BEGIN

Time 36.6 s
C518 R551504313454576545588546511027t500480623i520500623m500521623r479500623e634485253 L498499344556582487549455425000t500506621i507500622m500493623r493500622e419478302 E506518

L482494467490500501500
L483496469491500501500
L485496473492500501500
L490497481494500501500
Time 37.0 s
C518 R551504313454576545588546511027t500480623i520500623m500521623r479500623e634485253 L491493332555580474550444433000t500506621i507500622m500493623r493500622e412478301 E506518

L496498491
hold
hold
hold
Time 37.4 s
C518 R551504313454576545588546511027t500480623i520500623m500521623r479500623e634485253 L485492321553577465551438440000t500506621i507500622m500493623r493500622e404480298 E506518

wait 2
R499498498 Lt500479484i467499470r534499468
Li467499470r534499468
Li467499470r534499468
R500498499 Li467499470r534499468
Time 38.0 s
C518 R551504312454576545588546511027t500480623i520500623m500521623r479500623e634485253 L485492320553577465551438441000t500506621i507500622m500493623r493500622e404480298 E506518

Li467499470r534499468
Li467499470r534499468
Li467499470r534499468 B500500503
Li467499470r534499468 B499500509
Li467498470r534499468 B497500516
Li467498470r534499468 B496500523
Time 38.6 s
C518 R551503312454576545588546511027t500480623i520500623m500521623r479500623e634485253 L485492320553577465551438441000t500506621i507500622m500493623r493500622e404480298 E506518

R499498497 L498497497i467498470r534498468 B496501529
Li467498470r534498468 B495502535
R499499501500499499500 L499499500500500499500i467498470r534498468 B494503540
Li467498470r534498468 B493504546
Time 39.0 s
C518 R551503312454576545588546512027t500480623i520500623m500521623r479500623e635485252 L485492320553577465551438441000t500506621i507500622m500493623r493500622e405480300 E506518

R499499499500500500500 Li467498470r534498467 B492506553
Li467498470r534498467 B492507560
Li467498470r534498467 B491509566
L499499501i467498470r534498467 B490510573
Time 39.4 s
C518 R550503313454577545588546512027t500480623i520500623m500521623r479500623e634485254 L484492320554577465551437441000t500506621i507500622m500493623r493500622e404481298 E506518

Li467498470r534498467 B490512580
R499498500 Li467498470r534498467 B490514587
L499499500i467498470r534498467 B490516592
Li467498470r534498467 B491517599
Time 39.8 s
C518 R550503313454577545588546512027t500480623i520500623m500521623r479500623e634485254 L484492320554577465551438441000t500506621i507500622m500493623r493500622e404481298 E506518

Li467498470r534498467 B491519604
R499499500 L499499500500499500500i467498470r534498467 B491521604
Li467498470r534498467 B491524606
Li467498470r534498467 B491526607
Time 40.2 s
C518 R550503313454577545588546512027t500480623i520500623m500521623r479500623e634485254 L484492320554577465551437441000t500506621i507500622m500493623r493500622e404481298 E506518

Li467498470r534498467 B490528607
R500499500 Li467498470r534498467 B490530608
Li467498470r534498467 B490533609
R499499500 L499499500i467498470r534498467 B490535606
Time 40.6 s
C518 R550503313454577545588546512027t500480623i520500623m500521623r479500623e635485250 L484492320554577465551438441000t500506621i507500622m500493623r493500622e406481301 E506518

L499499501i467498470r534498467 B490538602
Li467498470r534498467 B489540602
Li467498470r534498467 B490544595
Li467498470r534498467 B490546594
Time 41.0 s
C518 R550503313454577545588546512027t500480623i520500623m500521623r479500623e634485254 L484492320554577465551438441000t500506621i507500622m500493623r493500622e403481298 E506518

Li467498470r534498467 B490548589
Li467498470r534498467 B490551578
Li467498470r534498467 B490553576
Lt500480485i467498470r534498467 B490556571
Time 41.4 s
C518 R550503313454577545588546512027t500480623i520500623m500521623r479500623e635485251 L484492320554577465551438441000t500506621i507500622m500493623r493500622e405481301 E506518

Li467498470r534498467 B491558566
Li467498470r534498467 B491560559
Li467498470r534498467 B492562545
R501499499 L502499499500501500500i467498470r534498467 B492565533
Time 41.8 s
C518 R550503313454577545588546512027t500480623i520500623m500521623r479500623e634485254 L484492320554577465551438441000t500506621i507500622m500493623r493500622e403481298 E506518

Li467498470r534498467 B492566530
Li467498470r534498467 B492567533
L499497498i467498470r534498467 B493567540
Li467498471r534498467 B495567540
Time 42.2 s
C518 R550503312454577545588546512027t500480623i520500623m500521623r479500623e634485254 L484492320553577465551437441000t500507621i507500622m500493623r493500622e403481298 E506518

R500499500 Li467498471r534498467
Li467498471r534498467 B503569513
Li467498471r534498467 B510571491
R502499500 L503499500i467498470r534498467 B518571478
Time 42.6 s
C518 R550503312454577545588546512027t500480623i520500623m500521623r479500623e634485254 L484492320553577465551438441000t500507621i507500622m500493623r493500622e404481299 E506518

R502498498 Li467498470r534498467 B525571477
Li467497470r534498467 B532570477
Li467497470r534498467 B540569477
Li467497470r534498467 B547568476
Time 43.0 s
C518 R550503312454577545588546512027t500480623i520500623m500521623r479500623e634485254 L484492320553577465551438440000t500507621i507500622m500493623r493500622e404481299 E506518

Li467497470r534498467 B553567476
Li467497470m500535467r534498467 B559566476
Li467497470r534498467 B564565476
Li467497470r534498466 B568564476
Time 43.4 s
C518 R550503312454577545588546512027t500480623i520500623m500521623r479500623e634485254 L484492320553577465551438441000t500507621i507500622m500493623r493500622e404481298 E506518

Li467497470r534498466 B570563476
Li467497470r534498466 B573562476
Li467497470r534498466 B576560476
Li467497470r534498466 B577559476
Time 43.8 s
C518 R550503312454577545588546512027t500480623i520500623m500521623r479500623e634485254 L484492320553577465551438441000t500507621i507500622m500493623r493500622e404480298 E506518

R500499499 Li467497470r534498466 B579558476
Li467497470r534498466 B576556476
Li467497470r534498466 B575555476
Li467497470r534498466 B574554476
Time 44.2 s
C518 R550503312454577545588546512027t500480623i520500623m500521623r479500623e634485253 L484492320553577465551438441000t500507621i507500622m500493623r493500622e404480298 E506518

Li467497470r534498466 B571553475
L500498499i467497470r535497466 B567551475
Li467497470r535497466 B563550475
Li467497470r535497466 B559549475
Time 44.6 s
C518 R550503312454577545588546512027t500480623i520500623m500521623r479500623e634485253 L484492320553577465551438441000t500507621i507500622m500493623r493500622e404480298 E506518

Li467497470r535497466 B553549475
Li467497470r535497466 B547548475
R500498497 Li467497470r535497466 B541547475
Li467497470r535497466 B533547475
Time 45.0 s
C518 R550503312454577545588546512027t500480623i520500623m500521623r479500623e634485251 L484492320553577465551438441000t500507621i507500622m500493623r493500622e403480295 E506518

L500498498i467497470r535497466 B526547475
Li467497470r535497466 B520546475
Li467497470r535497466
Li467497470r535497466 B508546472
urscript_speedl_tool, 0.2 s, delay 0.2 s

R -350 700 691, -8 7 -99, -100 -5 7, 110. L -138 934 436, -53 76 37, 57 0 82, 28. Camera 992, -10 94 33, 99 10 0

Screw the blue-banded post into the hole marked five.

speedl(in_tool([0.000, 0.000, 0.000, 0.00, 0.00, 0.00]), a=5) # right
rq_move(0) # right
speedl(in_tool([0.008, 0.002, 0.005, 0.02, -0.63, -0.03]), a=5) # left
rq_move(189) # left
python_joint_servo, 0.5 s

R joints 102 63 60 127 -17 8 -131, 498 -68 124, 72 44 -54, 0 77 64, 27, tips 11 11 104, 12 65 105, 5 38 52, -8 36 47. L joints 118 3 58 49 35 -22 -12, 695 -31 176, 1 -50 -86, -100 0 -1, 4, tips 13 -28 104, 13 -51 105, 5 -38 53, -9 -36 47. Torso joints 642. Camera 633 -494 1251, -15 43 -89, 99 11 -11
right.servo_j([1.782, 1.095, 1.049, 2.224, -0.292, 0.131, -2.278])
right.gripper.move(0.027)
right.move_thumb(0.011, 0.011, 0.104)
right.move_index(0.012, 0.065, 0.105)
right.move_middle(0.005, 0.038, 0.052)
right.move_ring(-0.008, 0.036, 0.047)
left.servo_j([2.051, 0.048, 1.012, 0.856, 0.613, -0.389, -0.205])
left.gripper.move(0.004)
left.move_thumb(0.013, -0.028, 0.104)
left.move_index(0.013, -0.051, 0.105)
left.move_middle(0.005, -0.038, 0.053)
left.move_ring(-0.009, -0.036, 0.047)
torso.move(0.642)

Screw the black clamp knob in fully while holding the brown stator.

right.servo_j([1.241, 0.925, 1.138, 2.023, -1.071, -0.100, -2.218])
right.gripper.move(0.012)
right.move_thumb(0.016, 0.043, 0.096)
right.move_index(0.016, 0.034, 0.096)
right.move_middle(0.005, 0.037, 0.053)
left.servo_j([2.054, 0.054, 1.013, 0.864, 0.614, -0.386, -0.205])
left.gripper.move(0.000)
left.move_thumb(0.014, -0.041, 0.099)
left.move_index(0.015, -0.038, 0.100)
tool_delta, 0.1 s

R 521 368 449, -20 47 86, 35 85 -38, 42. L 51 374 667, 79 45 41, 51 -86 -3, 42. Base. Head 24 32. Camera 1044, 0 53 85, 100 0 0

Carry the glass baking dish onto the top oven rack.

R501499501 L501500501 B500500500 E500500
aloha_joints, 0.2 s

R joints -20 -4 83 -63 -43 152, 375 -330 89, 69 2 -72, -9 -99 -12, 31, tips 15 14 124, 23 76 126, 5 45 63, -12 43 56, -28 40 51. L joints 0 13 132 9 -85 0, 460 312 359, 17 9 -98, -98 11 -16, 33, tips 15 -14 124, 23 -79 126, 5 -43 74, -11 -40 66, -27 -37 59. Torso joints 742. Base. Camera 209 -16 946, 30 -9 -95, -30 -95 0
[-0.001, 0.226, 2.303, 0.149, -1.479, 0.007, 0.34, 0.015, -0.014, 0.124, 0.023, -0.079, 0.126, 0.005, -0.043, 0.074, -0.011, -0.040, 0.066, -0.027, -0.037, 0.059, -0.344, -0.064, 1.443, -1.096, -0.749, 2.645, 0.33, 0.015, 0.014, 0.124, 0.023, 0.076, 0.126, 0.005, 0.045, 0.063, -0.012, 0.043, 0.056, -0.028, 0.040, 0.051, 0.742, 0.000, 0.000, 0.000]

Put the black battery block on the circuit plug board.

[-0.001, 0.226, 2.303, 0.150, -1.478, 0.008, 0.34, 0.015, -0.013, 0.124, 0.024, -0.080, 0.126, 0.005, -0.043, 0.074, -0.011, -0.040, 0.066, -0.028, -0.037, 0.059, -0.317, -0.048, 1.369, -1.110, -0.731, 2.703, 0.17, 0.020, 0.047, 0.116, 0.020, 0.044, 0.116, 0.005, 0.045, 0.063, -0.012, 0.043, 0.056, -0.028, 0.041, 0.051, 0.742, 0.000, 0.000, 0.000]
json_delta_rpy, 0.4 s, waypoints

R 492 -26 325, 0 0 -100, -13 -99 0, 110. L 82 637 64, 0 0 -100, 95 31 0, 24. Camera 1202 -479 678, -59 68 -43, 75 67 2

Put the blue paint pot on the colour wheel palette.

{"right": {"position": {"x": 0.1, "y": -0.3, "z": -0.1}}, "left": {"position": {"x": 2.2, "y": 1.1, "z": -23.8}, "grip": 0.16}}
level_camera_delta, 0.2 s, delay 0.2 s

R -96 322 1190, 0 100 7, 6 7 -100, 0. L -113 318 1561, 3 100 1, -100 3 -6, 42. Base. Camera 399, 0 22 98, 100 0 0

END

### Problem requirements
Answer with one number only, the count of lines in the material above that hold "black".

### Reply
2